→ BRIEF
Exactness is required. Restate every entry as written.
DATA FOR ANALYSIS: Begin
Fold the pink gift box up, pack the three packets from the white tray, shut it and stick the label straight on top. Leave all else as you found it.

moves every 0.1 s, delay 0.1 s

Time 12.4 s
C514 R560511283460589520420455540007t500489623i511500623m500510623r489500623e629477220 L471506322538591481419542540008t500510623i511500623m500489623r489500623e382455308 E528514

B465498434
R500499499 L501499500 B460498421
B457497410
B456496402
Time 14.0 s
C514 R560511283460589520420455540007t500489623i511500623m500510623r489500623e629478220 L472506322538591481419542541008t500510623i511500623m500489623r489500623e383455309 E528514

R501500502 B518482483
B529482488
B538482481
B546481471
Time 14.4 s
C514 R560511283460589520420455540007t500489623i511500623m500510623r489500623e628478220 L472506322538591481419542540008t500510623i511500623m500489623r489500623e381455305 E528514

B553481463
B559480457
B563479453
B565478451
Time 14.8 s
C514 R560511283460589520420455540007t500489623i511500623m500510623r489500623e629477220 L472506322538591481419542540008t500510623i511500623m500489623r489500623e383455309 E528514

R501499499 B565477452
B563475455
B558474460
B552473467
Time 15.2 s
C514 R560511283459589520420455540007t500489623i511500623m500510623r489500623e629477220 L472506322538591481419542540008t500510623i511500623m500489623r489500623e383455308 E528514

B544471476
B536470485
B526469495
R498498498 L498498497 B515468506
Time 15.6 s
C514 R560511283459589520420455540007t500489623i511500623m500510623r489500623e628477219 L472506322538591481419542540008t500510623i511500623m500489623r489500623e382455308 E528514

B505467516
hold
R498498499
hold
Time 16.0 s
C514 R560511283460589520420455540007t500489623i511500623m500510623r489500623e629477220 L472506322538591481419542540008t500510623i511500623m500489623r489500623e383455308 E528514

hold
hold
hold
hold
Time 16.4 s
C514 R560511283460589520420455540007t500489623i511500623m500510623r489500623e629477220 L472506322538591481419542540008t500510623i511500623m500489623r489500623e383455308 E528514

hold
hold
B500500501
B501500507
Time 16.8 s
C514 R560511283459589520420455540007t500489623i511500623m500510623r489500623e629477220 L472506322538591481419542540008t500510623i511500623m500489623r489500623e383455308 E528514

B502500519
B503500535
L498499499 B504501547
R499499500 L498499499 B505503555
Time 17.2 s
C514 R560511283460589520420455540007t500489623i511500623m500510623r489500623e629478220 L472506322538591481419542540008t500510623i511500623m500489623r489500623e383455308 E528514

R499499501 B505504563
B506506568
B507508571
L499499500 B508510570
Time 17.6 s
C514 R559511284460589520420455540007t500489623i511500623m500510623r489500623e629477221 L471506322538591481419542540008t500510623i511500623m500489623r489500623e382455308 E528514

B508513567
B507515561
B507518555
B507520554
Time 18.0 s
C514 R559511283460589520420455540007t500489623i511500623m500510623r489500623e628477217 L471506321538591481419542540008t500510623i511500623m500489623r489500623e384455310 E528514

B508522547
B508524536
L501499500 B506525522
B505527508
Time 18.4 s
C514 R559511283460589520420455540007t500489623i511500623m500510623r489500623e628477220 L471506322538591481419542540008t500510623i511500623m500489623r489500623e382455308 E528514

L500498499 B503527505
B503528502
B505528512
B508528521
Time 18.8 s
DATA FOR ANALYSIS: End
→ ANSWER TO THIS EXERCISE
Fold the pink gift box up, pack the three packets from the white tray, shut it and stick the label straight on top. Leave all else as you found it.

moves every 0.1 s, delay 0.1 s

Time 12.4 s
C514 R560511283460589520420455540007t500489623i511500623m500510623r489500623e629477220 L471506322538591481419542540008t500510623i511500623m500489623r489500623e382455308 E528514

B465498434
R500499499 L501499500 B460498421
B457497410
B456496402
Time 14.0 s
C514 R560511283460589520420455540007t500489623i511500623m500510623r489500623e629478220 L472506322538591481419542541008t500510623i511500623m500489623r489500623e383455309 E528514

R501500502 B518482483
B529482488
B538482481
B546481471
Time 14.4 s
C514 R560511283460589520420455540007t500489623i511500623m500510623r489500623e628478220 L472506322538591481419542540008t500510623i511500623m500489623r489500623e381455305 E528514

B553481463
B559480457
B563479453
B565478451
Time 14.8 s
C514 R560511283460589520420455540007t500489623i511500623m500510623r489500623e629477220 L472506322538591481419542540008t500510623i511500623m500489623r489500623e383455309 E528514

R501499499 B565477452
B563475455
B558474460
B552473467
Time 15.2 s
C514 R560511283459589520420455540007t500489623i511500623m500510623r489500623e629477220 L472506322538591481419542540008t500510623i511500623m500489623r489500623e383455308 E528514

B544471476
B536470485
B526469495
R498498498 L498498497 B515468506
Time 15.6 s
C514 R560511283459589520420455540007t500489623i511500623m500510623r489500623e628477219 L472506322538591481419542540008t500510623i511500623m500489623r489500623e382455308 E528514

B505467516
hold
R498498499
hold
Time 16.0 s
C514 R560511283460589520420455540007t500489623i511500623m500510623r489500623e629477220 L472506322538591481419542540008t500510623i511500623m500489623r489500623e383455308 E528514

hold
hold
hold
hold
Time 16.4 s
C514 R560511283460589520420455540007t500489623i511500623m500510623r489500623e629477220 L472506322538591481419542540008t500510623i511500623m500489623r489500623e383455308 E528514

hold
hold
B500500501
B501500507
Time 16.8 s
C514 R560511283459589520420455540007t500489623i511500623m500510623r489500623e629477220 L472506322538591481419542540008t500510623i511500623m500489623r489500623e383455308 E528514

B502500519
B503500535
L498499499 B504501547
R499499500 L498499499 B505503555
Time 17.2 s
C514 R560511283460589520420455540007t500489623i511500623m500510623r489500623e629478220 L472506322538591481419542540008t500510623i511500623m500489623r489500623e383455308 E528514

R499499501 B505504563
B506506568
B507508571
L499499500 B508510570
Time 17.6 s
C514 R559511284460589520420455540007t500489623i511500623m500510623r489500623e629477221 L471506322538591481419542540008t500510623i511500623m500489623r489500623e382455308 E528514

B508513567
B507515561
B507518555
B507520554
Time 18.0 s
C514 R559511283460589520420455540007t500489623i511500623m500510623r489500623e628477217 L471506321538591481419542540008t500510623i511500623m500489623r489500623e384455310 E528514

B508522547
B508524536
L501499500 B506525522
B505527508
Time 18.4 s
C514 R559511283460589520420455540007t500489623i511500623m500510623r489500623e628477220 L471506322538591481419542540008t500510623i511500623m500489623r489500623e382455308 E528514

L500498499 B503527505
B503528502
B505528512
B508528521
Time 18.8 s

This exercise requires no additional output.